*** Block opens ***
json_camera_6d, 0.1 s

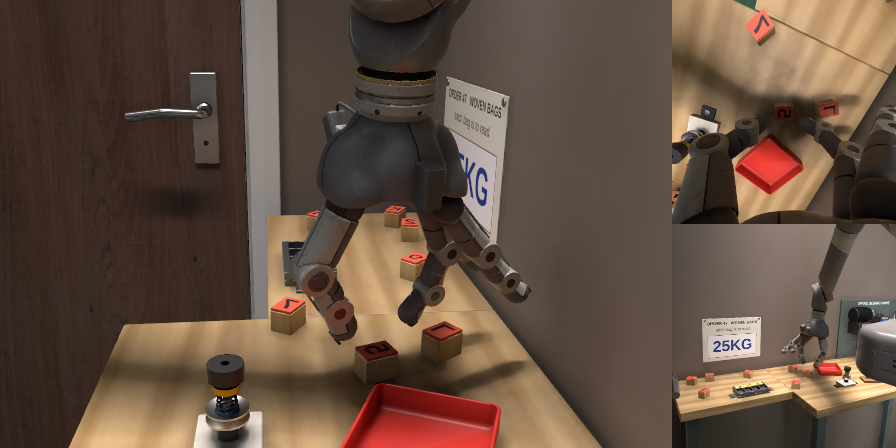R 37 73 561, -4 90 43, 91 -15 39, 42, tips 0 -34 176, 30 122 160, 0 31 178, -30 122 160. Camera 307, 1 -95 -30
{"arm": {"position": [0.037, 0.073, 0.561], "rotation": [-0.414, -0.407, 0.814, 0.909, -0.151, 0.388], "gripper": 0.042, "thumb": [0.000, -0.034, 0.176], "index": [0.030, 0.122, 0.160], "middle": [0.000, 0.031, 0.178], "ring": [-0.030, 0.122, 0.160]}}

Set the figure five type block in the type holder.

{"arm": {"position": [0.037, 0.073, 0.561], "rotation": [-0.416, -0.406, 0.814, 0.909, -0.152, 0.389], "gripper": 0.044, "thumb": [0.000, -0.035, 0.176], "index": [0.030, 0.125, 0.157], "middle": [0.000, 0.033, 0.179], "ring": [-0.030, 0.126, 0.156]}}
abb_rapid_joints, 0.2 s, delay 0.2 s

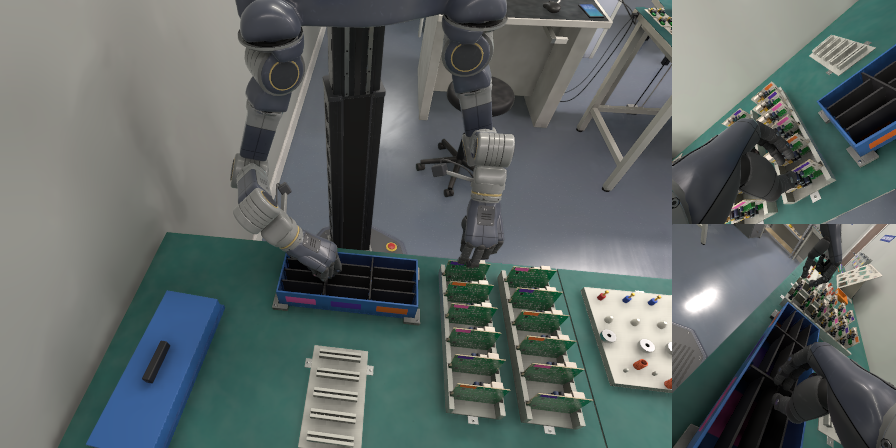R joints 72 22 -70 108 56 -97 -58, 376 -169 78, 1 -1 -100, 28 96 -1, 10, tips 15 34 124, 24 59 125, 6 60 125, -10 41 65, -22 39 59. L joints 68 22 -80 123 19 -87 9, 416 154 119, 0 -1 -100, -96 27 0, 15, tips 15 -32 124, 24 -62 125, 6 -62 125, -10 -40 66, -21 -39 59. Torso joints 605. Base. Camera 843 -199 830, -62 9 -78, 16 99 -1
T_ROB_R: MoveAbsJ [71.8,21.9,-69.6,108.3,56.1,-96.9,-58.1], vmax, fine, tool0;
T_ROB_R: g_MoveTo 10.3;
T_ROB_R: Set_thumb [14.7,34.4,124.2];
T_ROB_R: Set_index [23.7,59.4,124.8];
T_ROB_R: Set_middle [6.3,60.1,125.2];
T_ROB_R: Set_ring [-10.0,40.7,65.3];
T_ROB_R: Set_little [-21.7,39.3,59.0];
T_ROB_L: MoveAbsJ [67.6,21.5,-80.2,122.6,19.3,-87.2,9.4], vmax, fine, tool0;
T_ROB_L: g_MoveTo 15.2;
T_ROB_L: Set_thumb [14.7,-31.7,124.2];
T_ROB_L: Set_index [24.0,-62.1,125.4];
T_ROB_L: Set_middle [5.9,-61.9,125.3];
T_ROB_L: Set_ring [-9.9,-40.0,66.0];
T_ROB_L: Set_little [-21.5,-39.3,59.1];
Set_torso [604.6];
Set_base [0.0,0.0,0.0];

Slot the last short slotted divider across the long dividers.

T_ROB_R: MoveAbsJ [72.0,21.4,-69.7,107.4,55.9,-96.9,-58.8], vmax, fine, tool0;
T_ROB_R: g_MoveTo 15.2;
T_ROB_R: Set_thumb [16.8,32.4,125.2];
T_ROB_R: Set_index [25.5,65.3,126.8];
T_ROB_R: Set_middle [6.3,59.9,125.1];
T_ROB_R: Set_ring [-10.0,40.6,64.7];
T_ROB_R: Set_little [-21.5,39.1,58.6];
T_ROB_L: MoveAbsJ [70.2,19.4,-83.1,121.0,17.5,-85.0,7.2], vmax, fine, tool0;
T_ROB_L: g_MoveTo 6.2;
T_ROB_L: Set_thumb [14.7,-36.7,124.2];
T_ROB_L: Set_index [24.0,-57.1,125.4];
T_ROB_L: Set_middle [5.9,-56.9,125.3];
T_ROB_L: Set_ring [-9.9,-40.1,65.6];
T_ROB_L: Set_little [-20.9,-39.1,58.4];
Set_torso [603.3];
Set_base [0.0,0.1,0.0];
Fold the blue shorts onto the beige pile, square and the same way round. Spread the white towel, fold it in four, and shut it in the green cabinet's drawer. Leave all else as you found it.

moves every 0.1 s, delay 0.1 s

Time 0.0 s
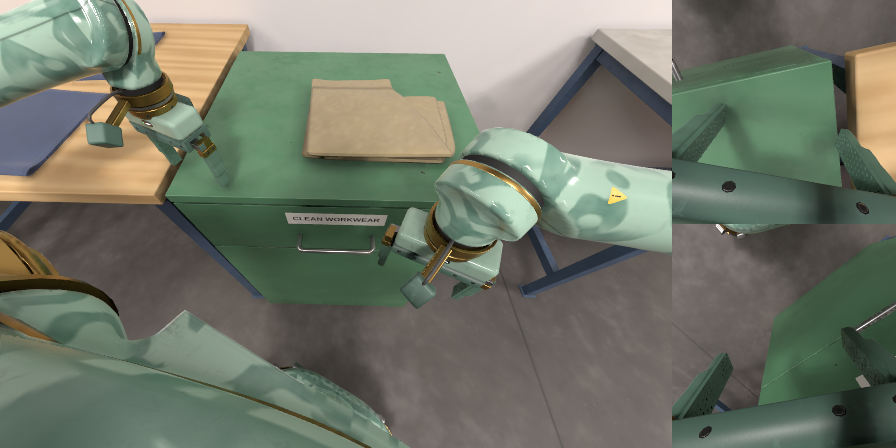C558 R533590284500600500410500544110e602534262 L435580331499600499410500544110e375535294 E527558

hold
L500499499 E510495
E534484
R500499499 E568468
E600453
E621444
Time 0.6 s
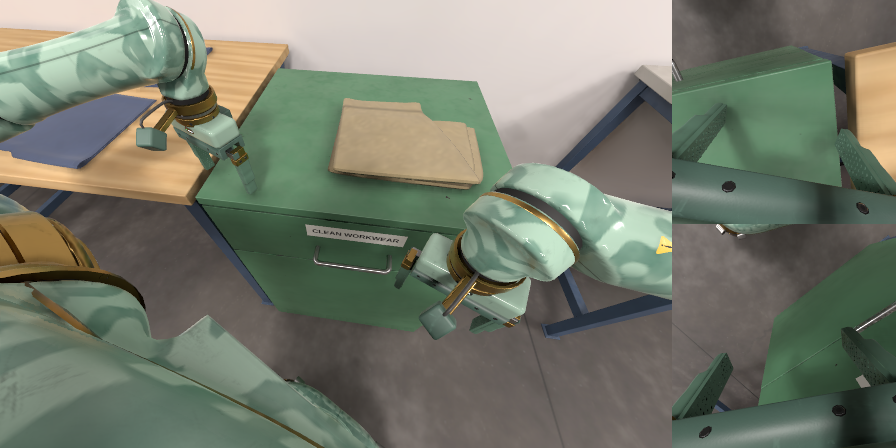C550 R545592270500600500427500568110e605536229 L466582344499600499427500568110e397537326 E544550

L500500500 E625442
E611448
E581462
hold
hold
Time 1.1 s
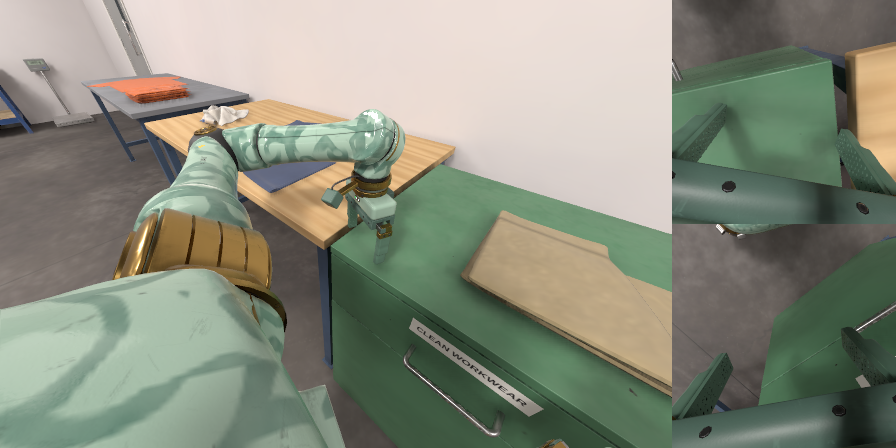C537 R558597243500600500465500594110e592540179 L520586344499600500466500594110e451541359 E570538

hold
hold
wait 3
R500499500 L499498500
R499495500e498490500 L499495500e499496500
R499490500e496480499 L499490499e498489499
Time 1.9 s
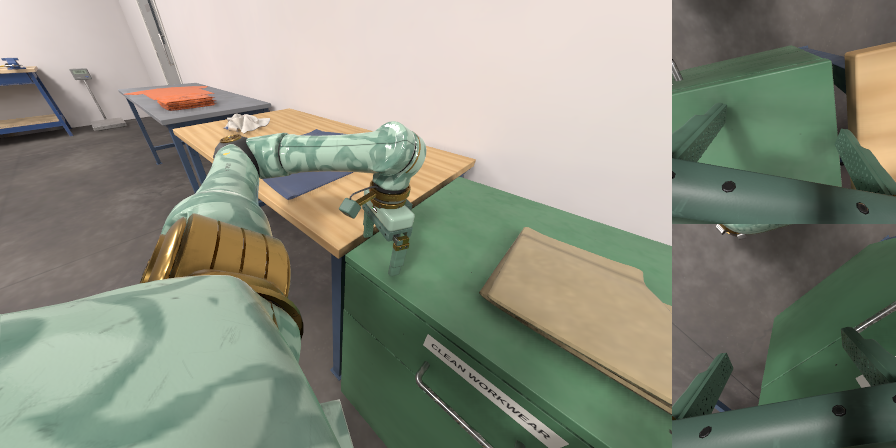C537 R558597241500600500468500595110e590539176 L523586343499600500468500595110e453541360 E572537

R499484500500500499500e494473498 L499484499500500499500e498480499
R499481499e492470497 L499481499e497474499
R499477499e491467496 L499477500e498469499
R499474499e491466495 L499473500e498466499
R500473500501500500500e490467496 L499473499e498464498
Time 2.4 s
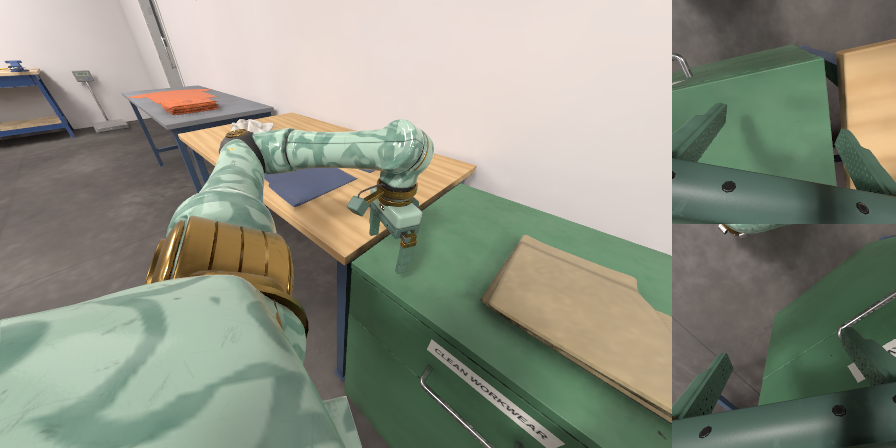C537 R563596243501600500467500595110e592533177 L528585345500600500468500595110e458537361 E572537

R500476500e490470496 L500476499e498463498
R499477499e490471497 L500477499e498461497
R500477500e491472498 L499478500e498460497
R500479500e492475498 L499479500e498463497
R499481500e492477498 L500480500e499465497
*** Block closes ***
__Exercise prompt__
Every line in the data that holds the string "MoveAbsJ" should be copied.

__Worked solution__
T_ROB_R: MoveAbsJ [71.8,21.9,-69.6,108.3,56.1,-96.9,-58.1], vmax, fine, tool0;
T_ROB_L: MoveAbsJ [67.6,21.5,-80.2,122.6,19.3,-87.2,9.4], vmax, fine, tool0;
T_ROB_R: MoveAbsJ [72.0,21.4,-69.7,107.4,55.9,-96.9,-58.8], vmax, fine, tool0;
T_ROB_L: MoveAbsJ [70.2,19.4,-83.1,121.0,17.5,-85.0,7.2], vmax, fine, tool0;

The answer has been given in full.